Franklin v. St. Luke's Community Services, No. Cv91 0116791s (Mar. 30, 1995)

1995 Conn. Super. Ct. 3060, 14 Conn. L. Rptr. 29
CourtConnecticut Superior Court
DecidedMarch 30, 1995
DocketNo. CV91 0116791S
StatusUnpublished
Cited by4 cases

This text of 1995 Conn. Super. Ct. 3060 (Franklin v. St. Luke's Community Services, No. Cv91 0116791s (Mar. 30, 1995)) is published on Counsel Stack Legal Research, covering Connecticut Superior Court primary law. Counsel Stack provides free access to over 12 million legal documents including statutes, case law, regulations, and constitutions.

Bluebook
Franklin v. St. Luke's Community Services, No. Cv91 0116791s (Mar. 30, 1995), 1995 Conn. Super. Ct. 3060, 14 Conn. L. Rptr. 29 (Colo. Ct. App. 1995).

Opinion

[EDITOR'S NOTE: This case is unpublished as indicated by the issuing court.]MEMORANDUM OF DECISION On May 15, 1991, the plaintiff, Suzette Franklin, in her capacity as Administratrix of the Estate of Sarah Jacques, filed a complaint seeking damages arising out of the death of her infant daughter, Sarah Jacques.

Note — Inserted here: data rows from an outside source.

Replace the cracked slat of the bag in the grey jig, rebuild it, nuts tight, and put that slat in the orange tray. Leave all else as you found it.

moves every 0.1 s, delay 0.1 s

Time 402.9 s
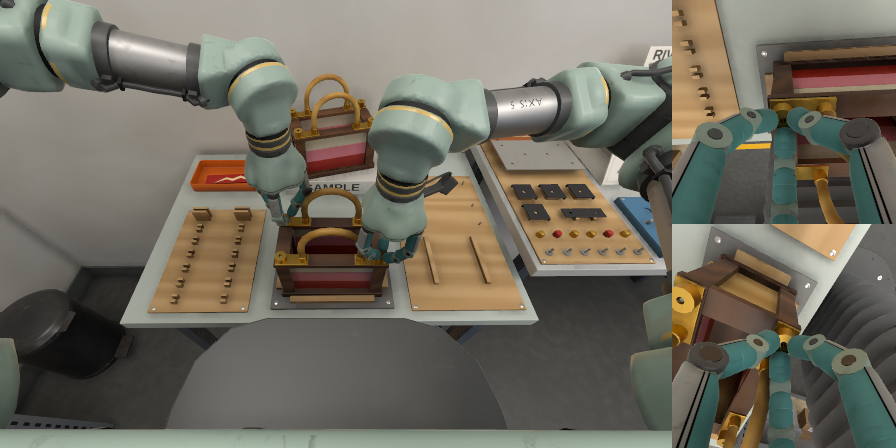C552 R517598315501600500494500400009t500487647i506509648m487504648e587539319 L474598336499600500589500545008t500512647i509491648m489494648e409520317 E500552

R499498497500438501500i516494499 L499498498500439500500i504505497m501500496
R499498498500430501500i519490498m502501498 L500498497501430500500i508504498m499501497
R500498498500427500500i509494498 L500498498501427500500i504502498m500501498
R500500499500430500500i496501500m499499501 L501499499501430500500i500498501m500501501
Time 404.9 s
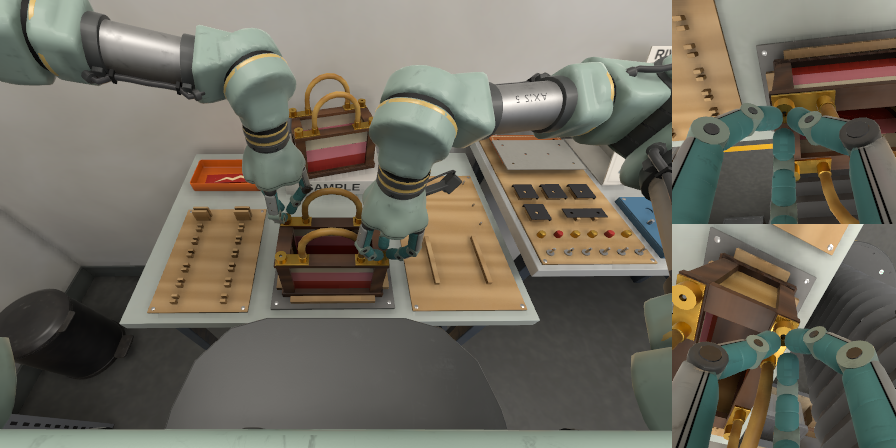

The plaintiff alleges that on or before June 3, 1989, she, along with her seventeen month old son Walterson and her newborn twin infant daughters, Sarah and Stephanie, resided at the St. Luke's Shelter, a homeless shelter operated by St. Luke's Community Services, Inc. (defendant). The plaintiff alleges that on June 3, 1989, she fed and placed her infant daughters on a single bed, where they fell asleep. The plaintiff alleges that soon thereafter, her son woke up and she took him to the downstairs kitchen of the shelter to get a bottle of milk and sterilize other bottles. The plaintiff alleges that while downstairs, and unbeknownst to her, "two unsupervised children, ages four and five who were shelter residents, opened the closed door" and entered her room whereupon the plaintiff alleges that "the two intruding children lifted both babies from the makeshift sleeping place that their mother had fashioned for them" and that the two intruding children "picked up Sarah by her leg and proceeded to hurl her to the floor on one or more occasions and to bite her body." According to the plaintiff, her infant daughter Sarah died as a result of the extensive injuries that she sustained.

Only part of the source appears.